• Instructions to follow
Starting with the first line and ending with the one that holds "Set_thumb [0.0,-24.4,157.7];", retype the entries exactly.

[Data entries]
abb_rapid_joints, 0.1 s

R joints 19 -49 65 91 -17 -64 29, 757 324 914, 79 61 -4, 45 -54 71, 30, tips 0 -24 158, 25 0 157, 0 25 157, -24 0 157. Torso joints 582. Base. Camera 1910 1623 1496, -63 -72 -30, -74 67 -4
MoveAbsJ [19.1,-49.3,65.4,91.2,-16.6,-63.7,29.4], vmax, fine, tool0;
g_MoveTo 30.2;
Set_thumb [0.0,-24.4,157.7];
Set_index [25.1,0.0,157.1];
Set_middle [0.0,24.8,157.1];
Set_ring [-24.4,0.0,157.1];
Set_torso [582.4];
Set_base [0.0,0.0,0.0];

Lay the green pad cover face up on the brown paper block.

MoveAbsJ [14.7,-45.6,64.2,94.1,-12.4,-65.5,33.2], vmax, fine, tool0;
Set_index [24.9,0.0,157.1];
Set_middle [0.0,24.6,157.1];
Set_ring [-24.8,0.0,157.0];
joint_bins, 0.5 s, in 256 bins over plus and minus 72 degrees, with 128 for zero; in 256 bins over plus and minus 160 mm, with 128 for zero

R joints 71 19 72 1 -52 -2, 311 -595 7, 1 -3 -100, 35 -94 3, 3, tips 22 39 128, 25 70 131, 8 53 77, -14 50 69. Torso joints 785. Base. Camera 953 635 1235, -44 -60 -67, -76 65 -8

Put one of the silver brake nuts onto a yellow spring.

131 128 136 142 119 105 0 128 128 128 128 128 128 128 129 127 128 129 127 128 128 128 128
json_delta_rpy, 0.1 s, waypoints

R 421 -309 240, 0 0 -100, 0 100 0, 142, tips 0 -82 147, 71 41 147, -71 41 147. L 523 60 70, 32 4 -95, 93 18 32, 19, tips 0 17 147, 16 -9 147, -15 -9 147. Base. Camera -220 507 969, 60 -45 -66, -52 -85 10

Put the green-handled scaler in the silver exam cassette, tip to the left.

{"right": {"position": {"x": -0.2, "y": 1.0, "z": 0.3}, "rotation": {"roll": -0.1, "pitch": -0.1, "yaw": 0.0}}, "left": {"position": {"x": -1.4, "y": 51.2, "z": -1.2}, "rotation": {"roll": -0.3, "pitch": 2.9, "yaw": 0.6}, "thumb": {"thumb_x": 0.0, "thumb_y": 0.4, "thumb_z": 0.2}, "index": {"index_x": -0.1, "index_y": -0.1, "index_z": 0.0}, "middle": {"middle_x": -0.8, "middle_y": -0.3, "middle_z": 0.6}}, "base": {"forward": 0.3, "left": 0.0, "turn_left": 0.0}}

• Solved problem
abb_rapid_joints, 0.1 s

R joints 19 -49 65 91 -17 -64 29, 757 324 914, 79 61 -4, 45 -54 71, 30, tips 0 -24 158, 25 0 157, 0 25 157, -24 0 157. Torso joints 582. Base. Camera 1910 1623 1496, -63 -72 -30, -74 67 -4
MoveAbsJ [19.1,-49.3,65.4,91.2,-16.6,-63.7,29.4], vmax, fine, tool0;
g_MoveTo 30.2;
Set_thumb [0.0,-24.4,157.7];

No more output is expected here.